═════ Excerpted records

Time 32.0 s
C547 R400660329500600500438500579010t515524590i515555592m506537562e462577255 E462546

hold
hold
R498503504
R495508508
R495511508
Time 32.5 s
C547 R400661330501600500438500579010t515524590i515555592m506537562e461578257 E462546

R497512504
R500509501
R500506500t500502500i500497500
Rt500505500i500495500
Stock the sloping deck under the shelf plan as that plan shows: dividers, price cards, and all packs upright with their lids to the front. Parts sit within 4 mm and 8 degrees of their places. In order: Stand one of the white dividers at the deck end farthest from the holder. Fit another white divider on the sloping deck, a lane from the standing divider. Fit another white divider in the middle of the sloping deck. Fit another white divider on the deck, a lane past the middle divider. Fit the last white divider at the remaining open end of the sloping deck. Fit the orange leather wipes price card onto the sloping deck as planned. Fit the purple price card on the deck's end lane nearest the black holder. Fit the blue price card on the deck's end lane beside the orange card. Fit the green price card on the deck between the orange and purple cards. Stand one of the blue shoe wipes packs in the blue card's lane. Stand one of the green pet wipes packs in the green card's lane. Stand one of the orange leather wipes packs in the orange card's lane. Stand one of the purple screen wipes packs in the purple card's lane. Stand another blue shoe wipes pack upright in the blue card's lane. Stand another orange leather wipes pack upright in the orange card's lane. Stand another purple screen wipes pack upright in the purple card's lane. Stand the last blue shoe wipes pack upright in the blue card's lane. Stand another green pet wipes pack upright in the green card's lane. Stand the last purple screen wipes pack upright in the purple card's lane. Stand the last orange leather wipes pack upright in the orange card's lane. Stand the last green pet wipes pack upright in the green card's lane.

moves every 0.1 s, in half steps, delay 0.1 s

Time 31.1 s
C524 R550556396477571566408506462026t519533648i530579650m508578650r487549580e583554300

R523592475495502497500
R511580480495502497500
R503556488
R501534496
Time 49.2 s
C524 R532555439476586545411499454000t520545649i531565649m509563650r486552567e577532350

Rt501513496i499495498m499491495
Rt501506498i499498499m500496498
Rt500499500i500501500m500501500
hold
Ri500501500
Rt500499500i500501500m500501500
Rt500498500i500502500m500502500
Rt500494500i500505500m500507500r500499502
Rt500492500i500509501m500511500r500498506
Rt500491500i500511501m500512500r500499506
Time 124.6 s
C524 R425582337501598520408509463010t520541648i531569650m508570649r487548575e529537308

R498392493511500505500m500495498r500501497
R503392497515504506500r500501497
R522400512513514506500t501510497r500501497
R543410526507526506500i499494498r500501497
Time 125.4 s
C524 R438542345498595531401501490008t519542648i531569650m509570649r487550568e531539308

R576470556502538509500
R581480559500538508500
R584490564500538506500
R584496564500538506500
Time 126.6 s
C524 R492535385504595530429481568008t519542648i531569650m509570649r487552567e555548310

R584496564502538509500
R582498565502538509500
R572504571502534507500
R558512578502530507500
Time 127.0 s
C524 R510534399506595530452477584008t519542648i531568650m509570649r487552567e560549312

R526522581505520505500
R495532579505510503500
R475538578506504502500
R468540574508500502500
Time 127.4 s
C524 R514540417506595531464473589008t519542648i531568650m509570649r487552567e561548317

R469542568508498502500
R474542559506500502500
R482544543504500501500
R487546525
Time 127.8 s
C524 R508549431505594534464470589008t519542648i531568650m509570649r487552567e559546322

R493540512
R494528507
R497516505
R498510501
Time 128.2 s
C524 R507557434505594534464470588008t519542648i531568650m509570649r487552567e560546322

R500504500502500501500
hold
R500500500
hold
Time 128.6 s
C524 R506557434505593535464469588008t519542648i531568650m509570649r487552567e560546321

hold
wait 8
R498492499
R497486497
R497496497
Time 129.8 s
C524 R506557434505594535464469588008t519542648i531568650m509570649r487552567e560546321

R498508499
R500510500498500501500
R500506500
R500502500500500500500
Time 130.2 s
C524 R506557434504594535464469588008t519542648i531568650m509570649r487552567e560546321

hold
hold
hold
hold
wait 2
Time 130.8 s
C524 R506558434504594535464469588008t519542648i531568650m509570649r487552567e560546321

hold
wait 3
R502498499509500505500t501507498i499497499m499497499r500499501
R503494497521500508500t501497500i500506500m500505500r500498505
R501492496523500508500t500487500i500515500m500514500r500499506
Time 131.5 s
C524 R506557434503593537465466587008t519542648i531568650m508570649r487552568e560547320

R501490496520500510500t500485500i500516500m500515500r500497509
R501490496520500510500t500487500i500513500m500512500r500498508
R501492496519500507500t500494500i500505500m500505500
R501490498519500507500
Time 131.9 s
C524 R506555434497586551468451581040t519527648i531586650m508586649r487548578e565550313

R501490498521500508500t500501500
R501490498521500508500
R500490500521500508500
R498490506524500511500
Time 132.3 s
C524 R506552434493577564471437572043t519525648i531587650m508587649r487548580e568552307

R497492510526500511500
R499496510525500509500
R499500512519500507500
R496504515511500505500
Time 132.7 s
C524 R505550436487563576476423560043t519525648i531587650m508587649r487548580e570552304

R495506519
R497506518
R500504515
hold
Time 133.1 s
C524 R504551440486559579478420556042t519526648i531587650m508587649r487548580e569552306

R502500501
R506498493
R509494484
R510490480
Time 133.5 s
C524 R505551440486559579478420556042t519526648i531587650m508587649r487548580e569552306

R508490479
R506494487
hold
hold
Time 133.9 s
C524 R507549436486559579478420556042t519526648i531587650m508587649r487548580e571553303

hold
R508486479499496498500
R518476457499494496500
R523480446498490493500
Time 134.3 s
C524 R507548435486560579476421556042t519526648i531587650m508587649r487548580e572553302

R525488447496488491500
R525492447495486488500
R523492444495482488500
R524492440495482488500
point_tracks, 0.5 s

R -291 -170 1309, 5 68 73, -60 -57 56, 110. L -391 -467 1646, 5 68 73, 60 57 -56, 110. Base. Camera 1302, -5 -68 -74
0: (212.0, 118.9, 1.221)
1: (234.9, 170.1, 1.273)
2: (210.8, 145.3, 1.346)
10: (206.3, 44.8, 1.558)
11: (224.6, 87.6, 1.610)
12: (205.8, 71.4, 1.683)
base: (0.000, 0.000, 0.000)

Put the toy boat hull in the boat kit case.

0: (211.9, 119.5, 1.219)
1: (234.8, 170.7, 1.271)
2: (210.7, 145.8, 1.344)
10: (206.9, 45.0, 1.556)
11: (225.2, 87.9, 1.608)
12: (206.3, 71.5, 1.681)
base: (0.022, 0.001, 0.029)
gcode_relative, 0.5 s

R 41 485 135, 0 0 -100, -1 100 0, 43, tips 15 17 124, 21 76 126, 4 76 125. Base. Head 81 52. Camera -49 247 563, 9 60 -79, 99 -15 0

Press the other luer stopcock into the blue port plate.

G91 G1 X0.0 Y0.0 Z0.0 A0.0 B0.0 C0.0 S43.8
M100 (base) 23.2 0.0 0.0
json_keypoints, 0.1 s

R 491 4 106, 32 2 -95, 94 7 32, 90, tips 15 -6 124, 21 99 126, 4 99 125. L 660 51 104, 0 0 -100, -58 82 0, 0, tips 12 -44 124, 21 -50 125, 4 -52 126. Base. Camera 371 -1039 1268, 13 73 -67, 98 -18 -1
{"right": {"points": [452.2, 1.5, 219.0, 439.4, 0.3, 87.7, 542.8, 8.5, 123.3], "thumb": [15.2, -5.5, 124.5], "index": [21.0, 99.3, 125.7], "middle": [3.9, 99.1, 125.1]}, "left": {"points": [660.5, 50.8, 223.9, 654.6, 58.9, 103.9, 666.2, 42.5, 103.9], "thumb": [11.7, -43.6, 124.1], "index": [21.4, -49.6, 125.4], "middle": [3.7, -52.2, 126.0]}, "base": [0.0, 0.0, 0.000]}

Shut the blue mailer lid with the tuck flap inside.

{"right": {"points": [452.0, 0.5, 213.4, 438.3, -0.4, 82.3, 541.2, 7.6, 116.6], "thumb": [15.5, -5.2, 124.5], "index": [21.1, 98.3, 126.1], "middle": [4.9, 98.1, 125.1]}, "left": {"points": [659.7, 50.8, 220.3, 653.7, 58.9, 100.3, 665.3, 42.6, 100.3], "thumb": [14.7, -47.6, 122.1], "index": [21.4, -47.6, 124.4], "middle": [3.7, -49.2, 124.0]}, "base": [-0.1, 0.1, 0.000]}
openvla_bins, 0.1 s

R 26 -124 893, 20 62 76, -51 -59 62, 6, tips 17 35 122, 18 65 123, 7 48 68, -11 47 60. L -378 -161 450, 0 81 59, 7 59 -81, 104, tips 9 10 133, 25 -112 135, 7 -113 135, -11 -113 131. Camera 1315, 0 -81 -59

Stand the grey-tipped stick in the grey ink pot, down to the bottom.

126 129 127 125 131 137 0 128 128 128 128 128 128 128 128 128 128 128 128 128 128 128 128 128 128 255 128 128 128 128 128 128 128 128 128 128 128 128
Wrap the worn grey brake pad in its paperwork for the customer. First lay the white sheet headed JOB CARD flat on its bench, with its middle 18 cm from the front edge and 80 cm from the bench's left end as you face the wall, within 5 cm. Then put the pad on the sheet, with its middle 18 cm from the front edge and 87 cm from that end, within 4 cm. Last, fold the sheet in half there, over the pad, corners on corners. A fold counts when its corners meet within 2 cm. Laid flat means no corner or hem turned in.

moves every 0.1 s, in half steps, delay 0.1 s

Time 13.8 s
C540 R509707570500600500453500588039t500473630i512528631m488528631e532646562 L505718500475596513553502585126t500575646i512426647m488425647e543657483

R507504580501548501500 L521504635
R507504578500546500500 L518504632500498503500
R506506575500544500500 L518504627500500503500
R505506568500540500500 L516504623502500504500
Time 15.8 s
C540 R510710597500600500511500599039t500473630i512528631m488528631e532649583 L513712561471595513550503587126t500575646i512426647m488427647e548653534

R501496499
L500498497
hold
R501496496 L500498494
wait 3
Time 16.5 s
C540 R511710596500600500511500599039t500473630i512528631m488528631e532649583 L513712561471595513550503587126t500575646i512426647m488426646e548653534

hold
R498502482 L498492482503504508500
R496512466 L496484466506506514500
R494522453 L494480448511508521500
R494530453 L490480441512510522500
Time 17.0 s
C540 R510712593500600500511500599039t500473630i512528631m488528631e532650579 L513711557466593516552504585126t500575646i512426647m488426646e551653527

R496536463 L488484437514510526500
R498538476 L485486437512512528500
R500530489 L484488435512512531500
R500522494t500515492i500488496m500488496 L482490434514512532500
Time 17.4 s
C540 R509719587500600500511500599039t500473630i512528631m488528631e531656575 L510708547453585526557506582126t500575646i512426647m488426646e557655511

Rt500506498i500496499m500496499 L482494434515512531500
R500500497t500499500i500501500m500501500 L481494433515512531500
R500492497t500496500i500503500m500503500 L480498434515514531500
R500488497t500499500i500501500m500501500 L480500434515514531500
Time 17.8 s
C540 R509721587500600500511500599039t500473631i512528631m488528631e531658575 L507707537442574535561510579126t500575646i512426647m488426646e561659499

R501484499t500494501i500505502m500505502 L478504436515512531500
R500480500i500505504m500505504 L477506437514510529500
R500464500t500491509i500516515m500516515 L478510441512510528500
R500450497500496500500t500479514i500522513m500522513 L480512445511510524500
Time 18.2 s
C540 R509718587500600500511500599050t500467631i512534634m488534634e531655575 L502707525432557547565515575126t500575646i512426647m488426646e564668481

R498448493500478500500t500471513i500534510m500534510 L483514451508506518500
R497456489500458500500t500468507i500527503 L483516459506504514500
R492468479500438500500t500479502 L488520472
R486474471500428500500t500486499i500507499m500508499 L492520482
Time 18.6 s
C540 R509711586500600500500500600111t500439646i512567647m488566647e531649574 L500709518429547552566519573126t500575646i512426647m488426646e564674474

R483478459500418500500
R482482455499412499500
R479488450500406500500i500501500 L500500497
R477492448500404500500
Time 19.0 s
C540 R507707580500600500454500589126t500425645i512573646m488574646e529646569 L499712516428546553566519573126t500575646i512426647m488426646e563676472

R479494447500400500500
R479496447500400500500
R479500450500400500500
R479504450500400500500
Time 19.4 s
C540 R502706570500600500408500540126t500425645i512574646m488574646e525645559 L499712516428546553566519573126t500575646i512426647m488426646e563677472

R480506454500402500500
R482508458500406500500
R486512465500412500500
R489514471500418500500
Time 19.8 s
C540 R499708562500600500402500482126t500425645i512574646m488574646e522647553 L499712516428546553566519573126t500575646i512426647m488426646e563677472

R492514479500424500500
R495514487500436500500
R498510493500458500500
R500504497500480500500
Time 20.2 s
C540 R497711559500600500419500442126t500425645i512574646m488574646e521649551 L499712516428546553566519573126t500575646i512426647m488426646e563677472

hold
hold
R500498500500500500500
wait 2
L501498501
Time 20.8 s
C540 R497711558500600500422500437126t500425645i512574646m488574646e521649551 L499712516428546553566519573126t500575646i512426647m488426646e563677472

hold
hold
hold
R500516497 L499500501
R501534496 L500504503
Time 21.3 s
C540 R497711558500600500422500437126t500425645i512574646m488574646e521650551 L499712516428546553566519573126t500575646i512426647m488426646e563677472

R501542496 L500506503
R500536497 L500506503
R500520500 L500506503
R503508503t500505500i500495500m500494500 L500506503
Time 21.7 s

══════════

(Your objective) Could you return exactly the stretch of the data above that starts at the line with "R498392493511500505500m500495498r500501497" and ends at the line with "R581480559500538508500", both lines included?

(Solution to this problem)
R498392493511500505500m500495498r500501497
R503392497515504506500r500501497
R522400512513514506500t501510497r500501497
R543410526507526506500i499494498r500501497
Time 125.4 s
C524 R438542345498595531401501490008t519542648i531569650m509570649r487550568e531539308

R576470556502538509500
R581480559500538508500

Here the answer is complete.